Results are shown for an AMD Ryzen 3900X 12-core (24 virtual cores) processor and with gzipFilePath=4GB-base64.gz, which is a 4 GiB gzip compressed file with base64 random data.

Decompression with Existing Index

Module Runtime / s Speedup
gzip 17.2 1x
pragzip with parallelization = 0 1.25 13.8x
pragzip with parallelization = 1 13.8 1.25x
pragzip with parallelization = 2 7.0 2.46x
pragzip with parallelization = 6 2.5 6.88x
pragzip with parallelization = 12 1.47 11.7x
pragzip with parallelization = 24 1.25 13.8x
pragzip with parallelization = 32 1.33 12.9x

The speedup of pragzip over the gzip module with parallelization = 0 is 17.2/1.25 = 14. When using only one core, pragzip is faster by (17.2-13.8)/17.2 = 20%.

Benchmark Code
import gzip
import time

with gzip.open(gzipFilePath) as file:
    t0 = time.time()
    while file.read(4*1024*1024):
        pass
    t1 = time.time()
    print(f"Decoded file in {t1-t0}s")

The usage of pragzip is slightly different:

import indexed_gzip
import pragzip
import time

with indexed_gzip.IndexedGzipFile(gzipFilePath) as file:
    file.build_full_index()
    file.export_index(gzipFilePath + ".index")

# parallelization = 0 means that it is automatically using all available cores.
for parallelization in [0, 1, 2, 6, 12, 24, 32]:
    with pragzip.PragzipFile(gzipFilePath, parallelization = parallelization) as file:
        file.import_index(open(gzipFilePath + ".index", 'rb'))
        t0 = time.time()
        while file.read( 4*1024*1024 ):
            pass
        t1 = time.time()
        print( f"Decoded file in {t1-t0}s" )

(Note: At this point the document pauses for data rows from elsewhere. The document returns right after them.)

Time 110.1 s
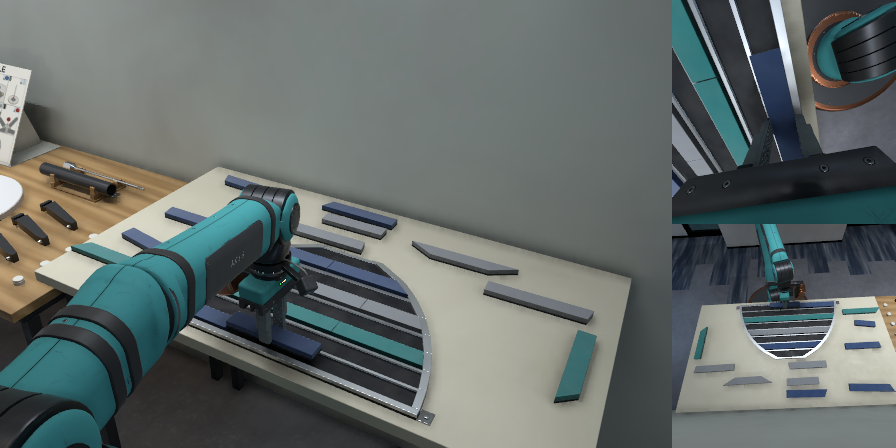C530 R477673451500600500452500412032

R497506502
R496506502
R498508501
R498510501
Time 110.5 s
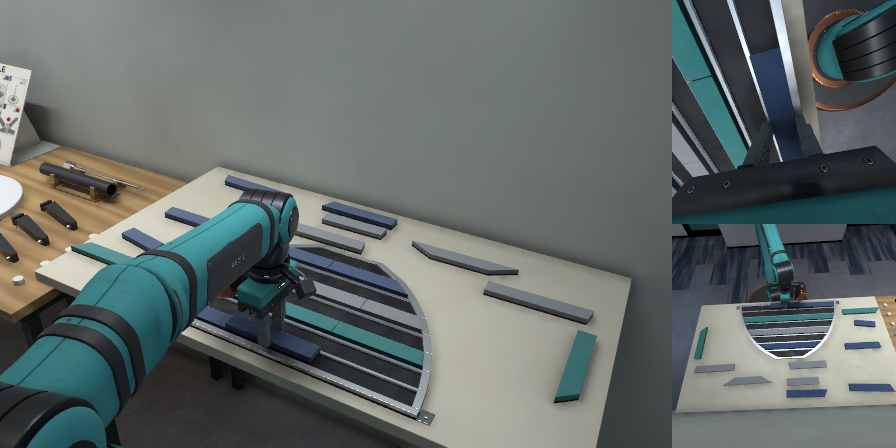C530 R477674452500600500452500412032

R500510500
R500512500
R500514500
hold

Decompression from Scratch

Module Runtime / s Speedup
gzip 17.2 1x
pragzip with parallelization = 0 2.04 8.43x
pragzip with parallelization = 1 31.0 0.55x
pragzip with parallelization = 2 16.9 1.02x
pragzip with parallelization = 6 6.10 2.82x
pragzip with parallelization = 12 3.23 5.32x
pragzip with parallelization = 24 2.04 8.43x
pragzip with parallelization = 32 2.06 8.35x
Benchmark Code
import pragzip
import time

# parallelization = 0 means that it is automatically using all available cores.
for parallelization in [0, 1, 2, 6, 12, 24, 32]:
    with pragzip.PragzipFile(gzipFilePath, parallelization = parallelization) as file:
        t0 = time.time()
        while file.read(4*1024*1024):
            pass
        t1 = time.time()
        print(f"Decoded file in {t1-t0}s")

Installation

You can simply install it from PyPI:

python3 -m pip install --upgrade pip  # Recommended for newer manylinux wheels
python3 -m pip install pragzip

The latest unreleased development version can be tested out with:

python3 -m pip install --force-reinstall 'git+https://github.com/mxmlnkn/indexed_bzip2.git@master#egginfo=pragzip&subdirectory=python/pragzip'

And to build locally, you can use build and install the wheel:

cd python/pragzip
rm -rf dist
python3 -m build .
python3 -m pip install --force-reinstall --user dist/*.whl

Usage

Command Line Tool

pragzip --help

# Parallel decoding: 1.7 s
time pragzip -d -c -P 0 sample.gz | wc -c

# Serial decoding: 22 s
time gzip -d -c sample.gz | wc -c

Python Library

Simple open, seek, read, and close

from pragzip import PragzipFile

file = PragzipFile( "example.gz", parallelization = os.cpu_count() )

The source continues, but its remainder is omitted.